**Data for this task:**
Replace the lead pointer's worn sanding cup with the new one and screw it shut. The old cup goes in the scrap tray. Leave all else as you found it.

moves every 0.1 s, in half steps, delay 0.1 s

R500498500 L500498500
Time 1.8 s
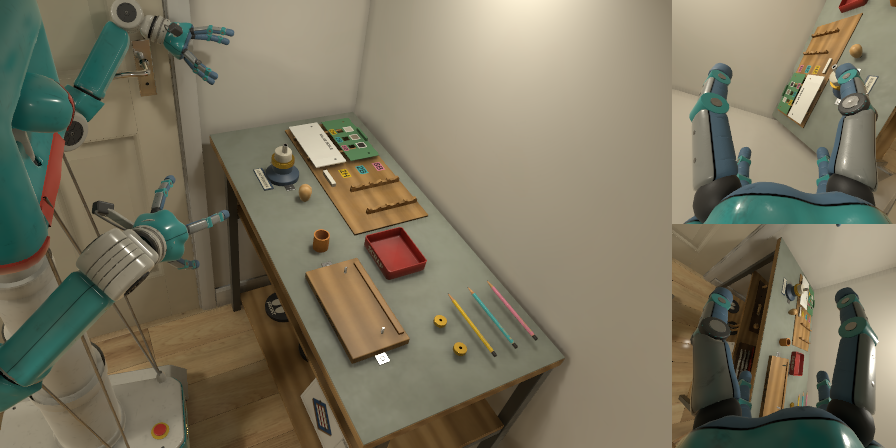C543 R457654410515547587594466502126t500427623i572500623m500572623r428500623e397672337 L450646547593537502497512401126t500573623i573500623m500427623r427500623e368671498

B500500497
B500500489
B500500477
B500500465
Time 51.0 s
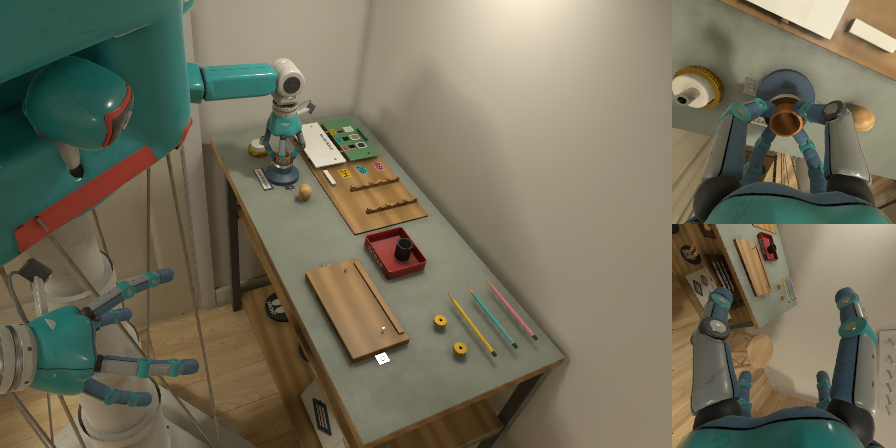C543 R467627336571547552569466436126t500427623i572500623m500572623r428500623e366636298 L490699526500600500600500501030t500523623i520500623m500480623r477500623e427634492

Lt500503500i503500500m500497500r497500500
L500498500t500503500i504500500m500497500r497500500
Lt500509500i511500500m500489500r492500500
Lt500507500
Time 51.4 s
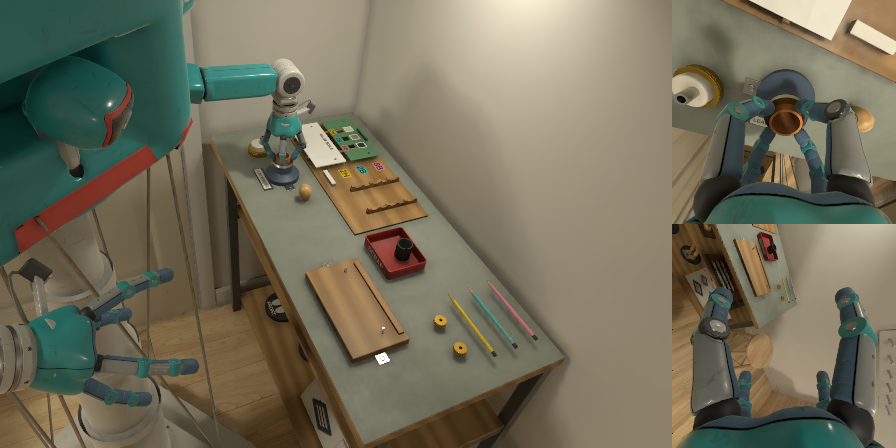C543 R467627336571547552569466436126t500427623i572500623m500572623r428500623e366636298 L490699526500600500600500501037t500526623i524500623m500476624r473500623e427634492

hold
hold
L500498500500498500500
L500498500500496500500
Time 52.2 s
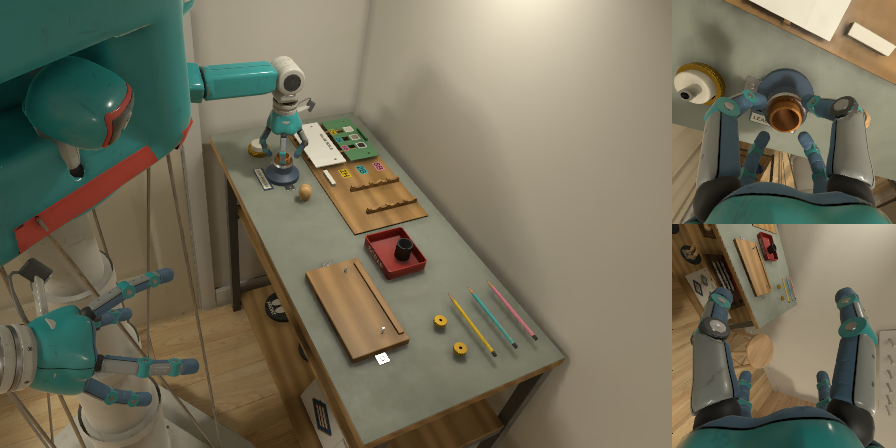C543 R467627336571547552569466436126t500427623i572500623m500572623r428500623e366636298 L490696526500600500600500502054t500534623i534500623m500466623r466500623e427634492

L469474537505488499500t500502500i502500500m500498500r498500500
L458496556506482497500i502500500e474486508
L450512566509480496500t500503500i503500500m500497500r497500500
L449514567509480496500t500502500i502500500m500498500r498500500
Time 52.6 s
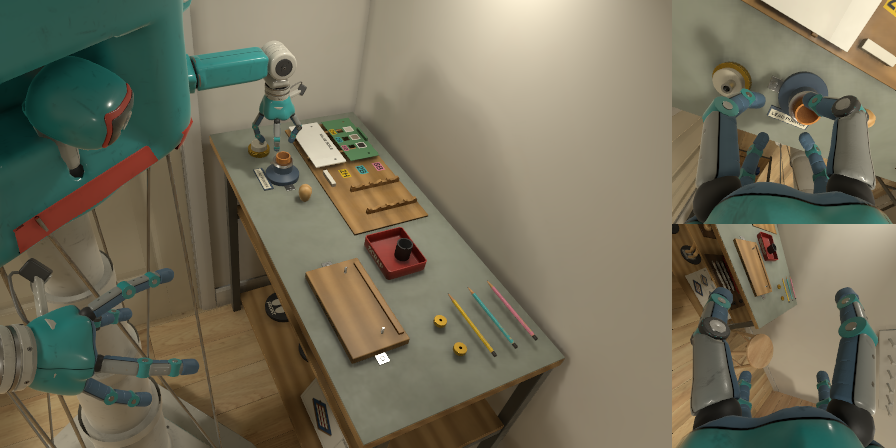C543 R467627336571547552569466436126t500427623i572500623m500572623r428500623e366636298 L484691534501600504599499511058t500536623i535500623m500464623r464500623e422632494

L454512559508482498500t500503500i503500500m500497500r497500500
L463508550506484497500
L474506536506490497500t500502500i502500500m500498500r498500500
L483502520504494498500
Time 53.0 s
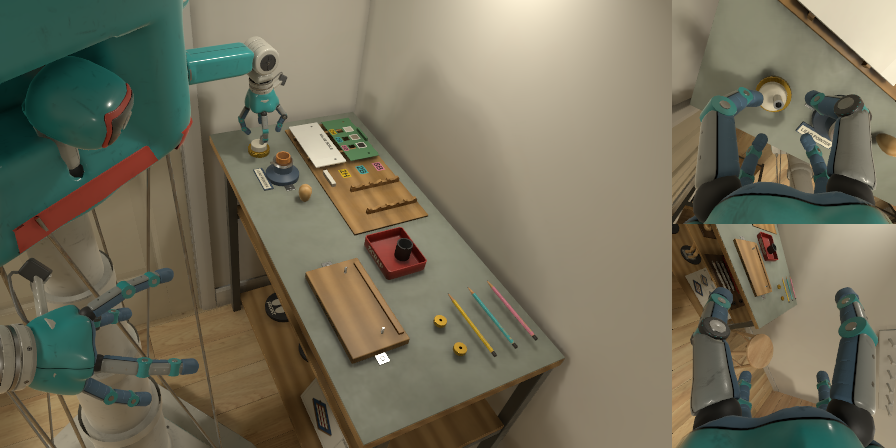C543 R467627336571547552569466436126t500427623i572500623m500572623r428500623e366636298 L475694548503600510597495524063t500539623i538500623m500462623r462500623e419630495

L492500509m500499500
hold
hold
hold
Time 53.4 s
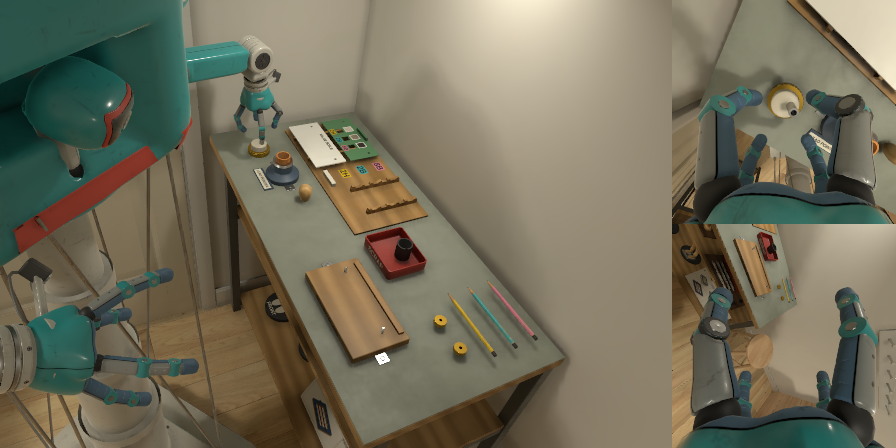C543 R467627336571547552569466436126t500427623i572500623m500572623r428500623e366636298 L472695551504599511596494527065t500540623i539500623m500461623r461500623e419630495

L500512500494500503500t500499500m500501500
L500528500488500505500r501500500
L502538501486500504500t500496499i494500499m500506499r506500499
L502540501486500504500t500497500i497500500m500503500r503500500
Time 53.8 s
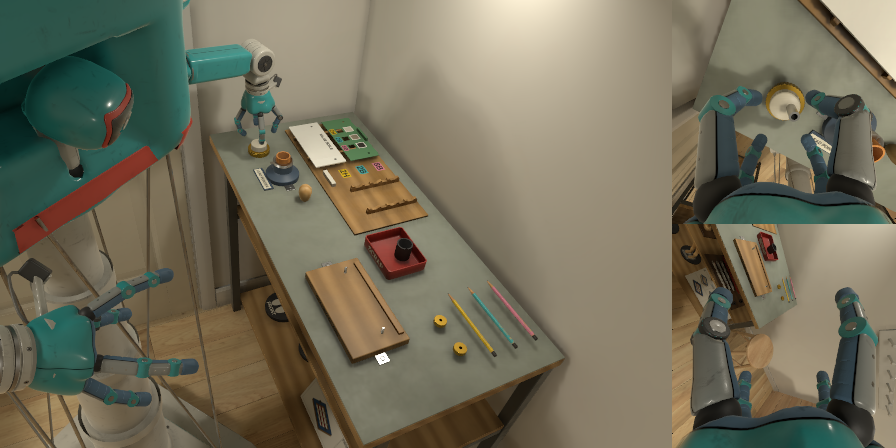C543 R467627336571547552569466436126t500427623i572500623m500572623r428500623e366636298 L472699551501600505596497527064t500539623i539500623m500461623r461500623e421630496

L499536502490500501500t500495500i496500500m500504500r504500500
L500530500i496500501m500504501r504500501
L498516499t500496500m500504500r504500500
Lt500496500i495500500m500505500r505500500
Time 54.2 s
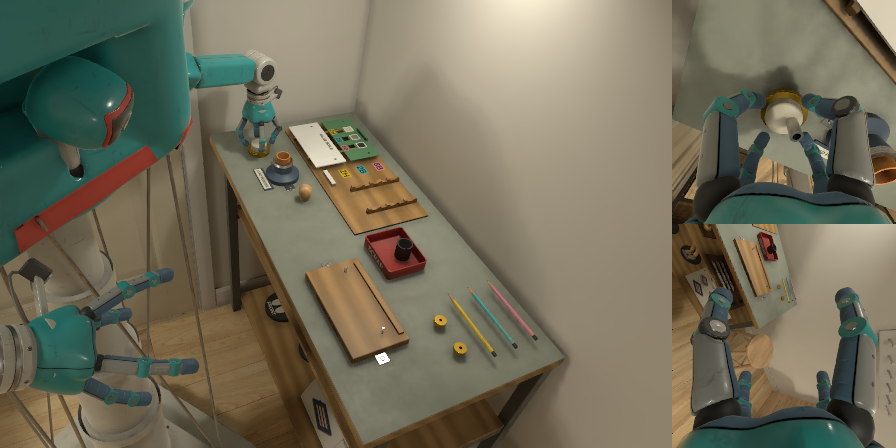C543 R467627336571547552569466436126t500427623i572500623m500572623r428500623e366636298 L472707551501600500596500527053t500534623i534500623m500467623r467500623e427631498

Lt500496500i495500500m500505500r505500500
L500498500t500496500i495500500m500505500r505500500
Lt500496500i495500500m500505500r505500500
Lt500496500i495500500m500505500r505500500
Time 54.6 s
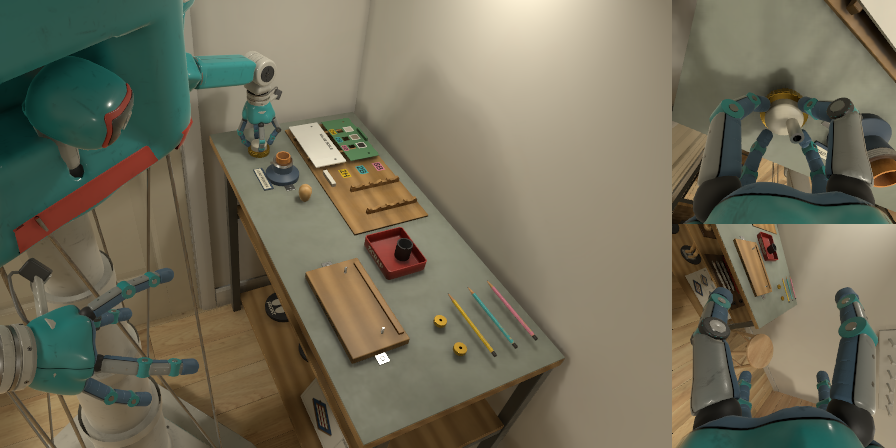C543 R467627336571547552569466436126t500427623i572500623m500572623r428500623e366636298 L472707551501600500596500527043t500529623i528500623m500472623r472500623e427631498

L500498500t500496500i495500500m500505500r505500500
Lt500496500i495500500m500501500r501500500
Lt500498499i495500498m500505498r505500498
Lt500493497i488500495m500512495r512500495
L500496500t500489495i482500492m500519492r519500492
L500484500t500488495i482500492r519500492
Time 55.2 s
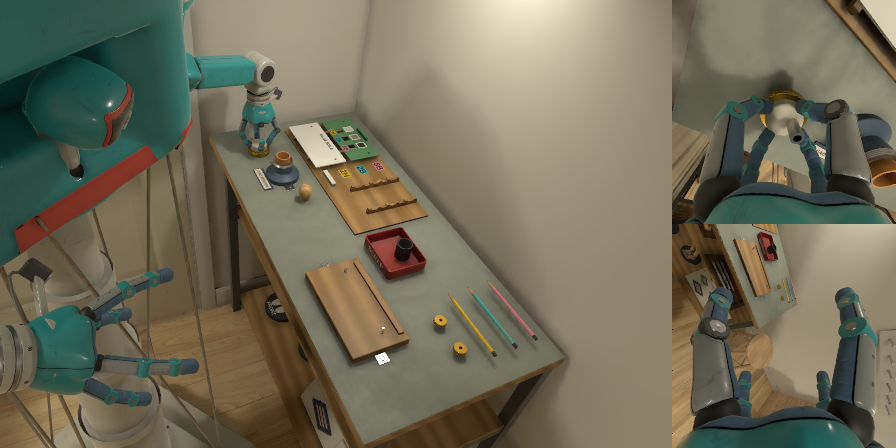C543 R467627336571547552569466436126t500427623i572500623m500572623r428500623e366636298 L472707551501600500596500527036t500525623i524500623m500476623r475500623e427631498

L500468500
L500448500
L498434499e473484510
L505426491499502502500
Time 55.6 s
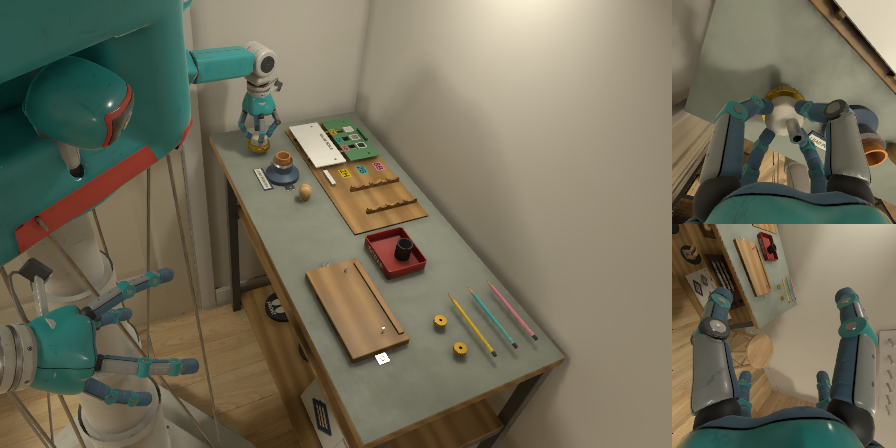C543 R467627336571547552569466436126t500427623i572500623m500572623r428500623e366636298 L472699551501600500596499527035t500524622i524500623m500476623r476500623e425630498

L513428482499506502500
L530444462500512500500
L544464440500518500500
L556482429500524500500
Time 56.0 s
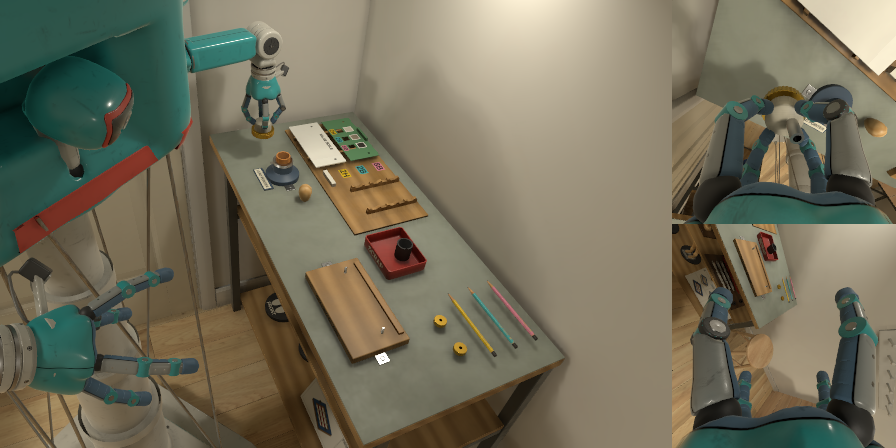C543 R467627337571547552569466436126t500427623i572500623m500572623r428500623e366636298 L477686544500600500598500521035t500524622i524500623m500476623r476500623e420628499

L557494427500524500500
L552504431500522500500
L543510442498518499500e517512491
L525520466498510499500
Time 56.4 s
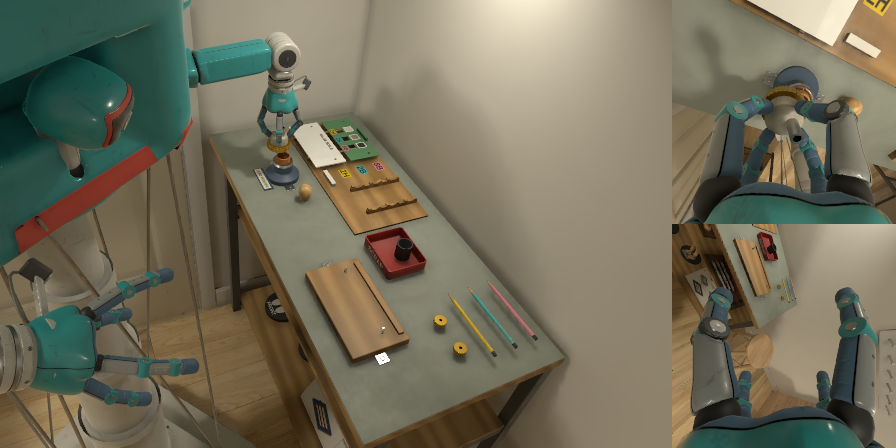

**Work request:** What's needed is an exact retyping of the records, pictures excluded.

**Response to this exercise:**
Replace the lead pointer's worn sanding cup with the new one and screw it shut. The old cup goes in the scrap tray. Leave all else as you found it.

moves every 0.1 s, in half steps, delay 0.1 s

R500498500 L500498500
Time 1.8 s
C543 R457654410515547587594466502126t500427623i572500623m500572623r428500623e397672337 L450646547593537502497512401126t500573623i573500623m500427623r427500623e368671498

B500500497
B500500489
B500500477
B500500465
Time 51.0 s
C543 R467627336571547552569466436126t500427623i572500623m500572623r428500623e366636298 L490699526500600500600500501030t500523623i520500623m500480623r477500623e427634492

Lt500503500i503500500m500497500r497500500
L500498500t500503500i504500500m500497500r497500500
Lt500509500i511500500m500489500r492500500
Lt500507500
Time 51.4 s
C543 R467627336571547552569466436126t500427623i572500623m500572623r428500623e366636298 L490699526500600500600500501037t500526623i524500623m500476624r473500623e427634492

hold
hold
L500498500500498500500
L500498500500496500500
Time 52.2 s
C543 R467627336571547552569466436126t500427623i572500623m500572623r428500623e366636298 L490696526500600500600500502054t500534623i534500623m500466623r466500623e427634492

L469474537505488499500t500502500i502500500m500498500r498500500
L458496556506482497500i502500500e474486508
L450512566509480496500t500503500i503500500m500497500r497500500
L449514567509480496500t500502500i502500500m500498500r498500500
Time 52.6 s
C543 R467627336571547552569466436126t500427623i572500623m500572623r428500623e366636298 L484691534501600504599499511058t500536623i535500623m500464623r464500623e422632494

L454512559508482498500t500503500i503500500m500497500r497500500
L463508550506484497500
L474506536506490497500t500502500i502500500m500498500r498500500
L483502520504494498500
Time 53.0 s
C543 R467627336571547552569466436126t500427623i572500623m500572623r428500623e366636298 L475694548503600510597495524063t500539623i538500623m500462623r462500623e419630495

L492500509m500499500
hold
hold
hold
Time 53.4 s
C543 R467627336571547552569466436126t500427623i572500623m500572623r428500623e366636298 L472695551504599511596494527065t500540623i539500623m500461623r461500623e419630495

L500512500494500503500t500499500m500501500
L500528500488500505500r501500500
L502538501486500504500t500496499i494500499m500506499r506500499
L502540501486500504500t500497500i497500500m500503500r503500500
Time 53.8 s
C543 R467627336571547552569466436126t500427623i572500623m500572623r428500623e366636298 L472699551501600505596497527064t500539623i539500623m500461623r461500623e421630496

L499536502490500501500t500495500i496500500m500504500r504500500
L500530500i496500501m500504501r504500501
L498516499t500496500m500504500r504500500
Lt500496500i495500500m500505500r505500500
Time 54.2 s
C543 R467627336571547552569466436126t500427623i572500623m500572623r428500623e366636298 L472707551501600500596500527053t500534623i534500623m500467623r467500623e427631498

Lt500496500i495500500m500505500r505500500
L500498500t500496500i495500500m500505500r505500500
Lt500496500i495500500m500505500r505500500
Lt500496500i495500500m500505500r505500500
Time 54.6 s
C543 R467627336571547552569466436126t500427623i572500623m500572623r428500623e366636298 L472707551501600500596500527043t500529623i528500623m500472623r472500623e427631498

L500498500t500496500i495500500m500505500r505500500
Lt500496500i495500500m500501500r501500500
Lt500498499i495500498m500505498r505500498
Lt500493497i488500495m500512495r512500495
L500496500t500489495i482500492m500519492r519500492
L500484500t500488495i482500492r519500492
Time 55.2 s
C543 R467627336571547552569466436126t500427623i572500623m500572623r428500623e366636298 L472707551501600500596500527036t500525623i524500623m500476623r475500623e427631498

L500468500
L500448500
L498434499e473484510
L505426491499502502500
Time 55.6 s
C543 R467627336571547552569466436126t500427623i572500623m500572623r428500623e366636298 L472699551501600500596499527035t500524622i524500623m500476623r476500623e425630498

L513428482499506502500
L530444462500512500500
L544464440500518500500
L556482429500524500500
Time 56.0 s
C543 R467627337571547552569466436126t500427623i572500623m500572623r428500623e366636298 L477686544500600500598500521035t500524622i524500623m500476623r476500623e420628499

L557494427500524500500
L552504431500522500500
L543510442498518499500e517512491
L525520466498510499500
Time 56.4 s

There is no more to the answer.